I am quite new to RNA-seq data analysis methods (and statistics) and I hereby I would like to ask for some help, suggestions and personal experience related to dealing with GTEx dataset. Also, my apologies in advance if this is a redundant question, however, when I was reading some forums I did not find satisfactory explanations and suggestions.

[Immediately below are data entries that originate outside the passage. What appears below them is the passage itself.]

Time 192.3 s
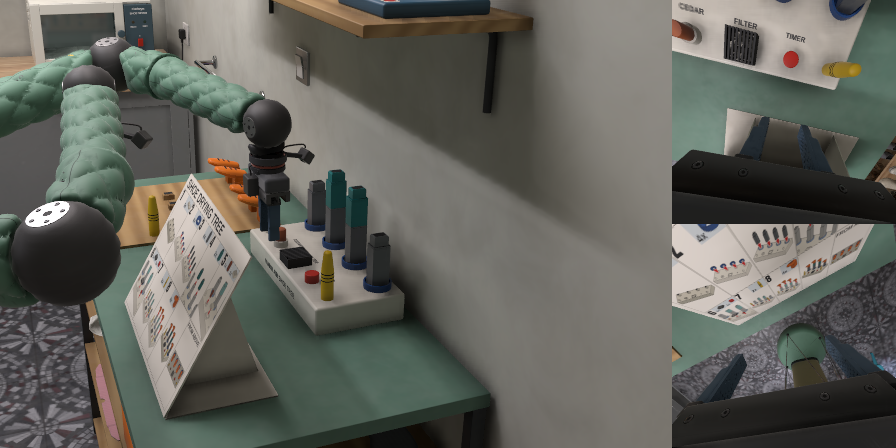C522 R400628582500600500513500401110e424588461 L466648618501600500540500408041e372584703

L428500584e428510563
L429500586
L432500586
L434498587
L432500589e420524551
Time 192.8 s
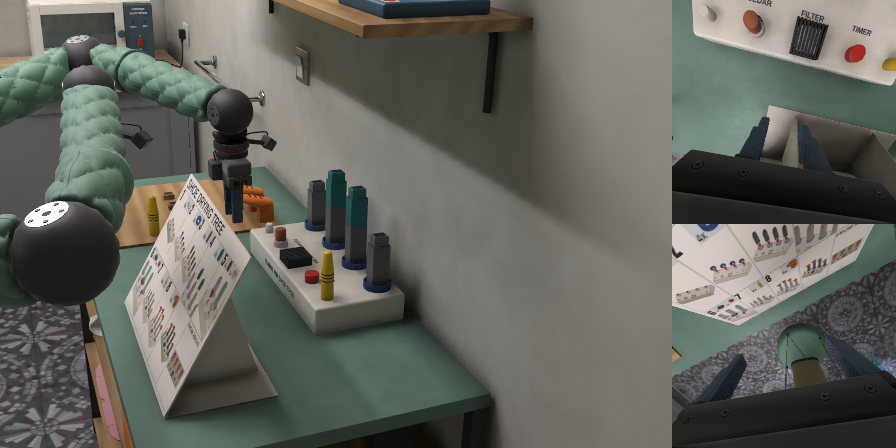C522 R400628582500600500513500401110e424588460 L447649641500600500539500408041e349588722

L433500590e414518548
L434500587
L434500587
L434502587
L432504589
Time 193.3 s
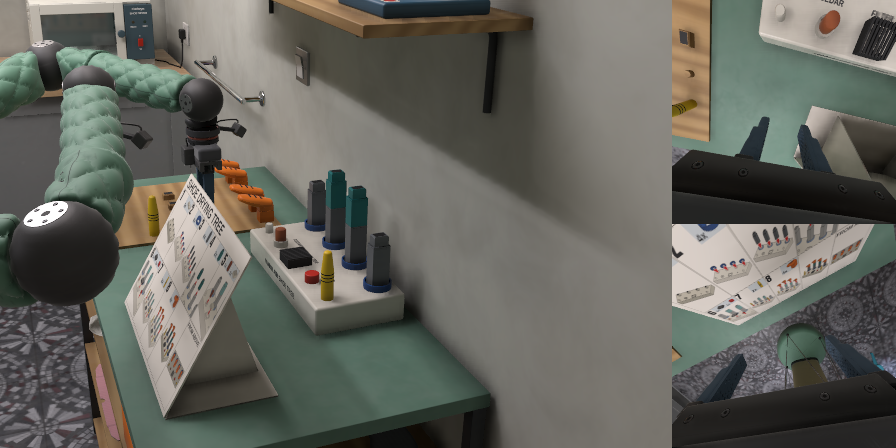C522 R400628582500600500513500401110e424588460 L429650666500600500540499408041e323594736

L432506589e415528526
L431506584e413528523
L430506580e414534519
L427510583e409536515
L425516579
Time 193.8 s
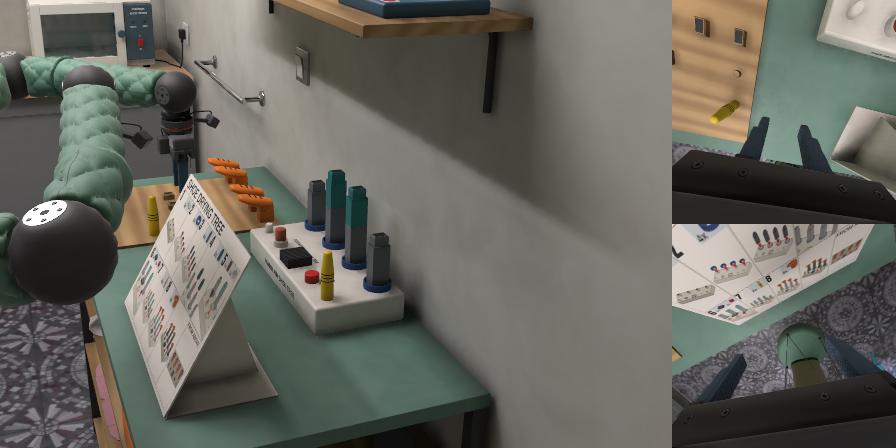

For my work, I was planning to use the publicly available GTEx data from human tissues. I would like to compare RNA-seq data from certain tissues from healthy and diseased samples. My aim would be to find Differentially expressed genes and to make additional comparisons later on ... so for this:
- I downloaded the latest GTEx Raw readcount and TPM matrices.
- From the RAW readcount matrix, I extracted those columns that matches my criteria. (selected tissues, sex, disease, etc.)
- As a pilot run , I selected 5 - 5 samples from healthy (HE) and diseased (DIS) (preferably with the highest RNA quality (RIN) values) and run a DEseq2 analyses.
As expected the PCA plot showed quite a large inter-sample variation, but surprisingly the HE and DIS samples were also not separated well. Nevertheless, I got only a few significant DEG, that was not matching with previously reported gene expression profiles.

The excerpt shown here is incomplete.